Previously, when using the rolling update deployment type in Amazon ECS, if the service was unable to reach a healthy state, the scheduler would retry deployments in perpetuity using the service throttling logic. An extra step was required when monitoring deployments to ensure that a deployment failure could be caught in a timely manner. This also was a pain point for customers that deploy Amazon ECS services using AWS CloudFormation.

There are several reasons why a deployment can fail, such as introducing a breaking change to the code or service configuration, lack of resources available to reach the desired count, or container/load balancer health checks failing. While deployment failures aren’t limited to these scenarios, these are just some examples to better understand where the deployment circuit breaker can help. Throughout the remainder of the blog, we are going to demonstrate the circuit breaker from the example scenario of introducing a failure to the container health check.

What are we deploying?

The demo application we are deploying is running a Python Flask web server, that will show the current version of the task definition deployed via the ECS service. To create, deploy, and update this service, we will use the AWS CLI. Let’s start with looking at the code, Dockerfile, and task definition to gain a better understanding of what is being deployed.
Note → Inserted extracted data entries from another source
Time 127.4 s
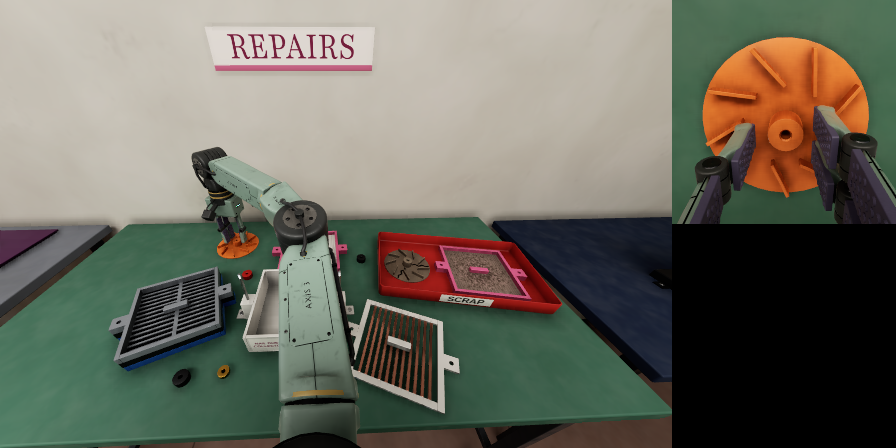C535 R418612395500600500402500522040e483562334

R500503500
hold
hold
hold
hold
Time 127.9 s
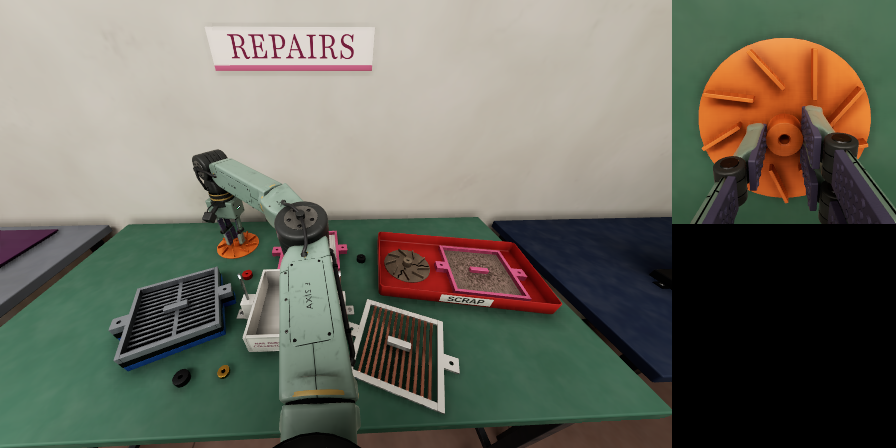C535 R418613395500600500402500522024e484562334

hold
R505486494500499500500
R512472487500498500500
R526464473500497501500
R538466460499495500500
In our flask service, we’re gathering the task version from the task metadata endpoint. The website will show us what task definition version the ECS service is running. The goal of this app is to show us the capabilities of the circuit breaker and highlight the rollback functionality as we should not see the version change in the frontend. The flask code below will be in the flask_app.py file:

#!/usr/bin/env python3

from flask import Flask
from os import getenv
from requests import get

import json

app = Flask(__name__)

def get_service_version():
    #https://docs.aws.amazon.com/AmazonECS/latest/developerguide/task-metadata-endpoint-v4.html
    metadata_endpoint = getenv('ECS_CONTAINER_METADATA_URI_V4', None)
    if metadata_endpoint is None:
        return "Metadata endpoint not available"
    else:
        response = get("{}/task".format(metadata_endpoint)).text
        json_response = json.loads(response)
        return "{}:{}".format(json_response['Family'], json_response['Revision'])

@app.route('/')
def hello():
    return """
<!DOCTYPE html>
<html lang="en">
<head>
    <meta charset="UTF-8">
    <title>Circuit Breaker Demo!</title>
</head>
<body>
   <h1> My Amazon ECS Application Demo </h1>
   <p> Current version of the service {} </p>
</body>
</html>
    """.format(get_service_version())

@app.route('/health')
def health():
  return "OK"

if __name__ == '__main__':
    app().run(host='0.0.0.0')

Using the Python base image, we are installing Flask, copying the code into the image, and defining how to run the application on startup.

FROM python:3

EXPOSE 5000

COPY ./flask_app.py /flask_app/app.py

RUN pip install requests flask

WORKDIR /flask_app

CMD ["flask", "run", "--host", "0.0.0.0"]

Prerequisites:

AWS CLI
AWS CDK
Docker for building/pushing container images

Demo:

To start, we will create an ECS cluster with required vpc/networking, an ECR repository, as well as the task execution IAM role to allow our Fargate service to pull our ECR image. We use the CDK to define and deploy our environment using Python. This code will reside in a file named app.py. For more information on AWS CDK, please take a look at the documentation.

#!/usr/bin/env python3

from aws_cdk import (
    Stack,
    CfnOutput,
    RemovalPolicy,
    aws_ecs as ecs,
    aws_ecr as ecr,
    aws_iam as iam,
    aws_ec2 as ec2,
    App
)
from constructs import Construct


class CircuitBreakerDemo(Stack):

    def __init__(self, scope: Construct, id: str, **kwargs) -> None:
        super().__init__(scope, id, **kwargs)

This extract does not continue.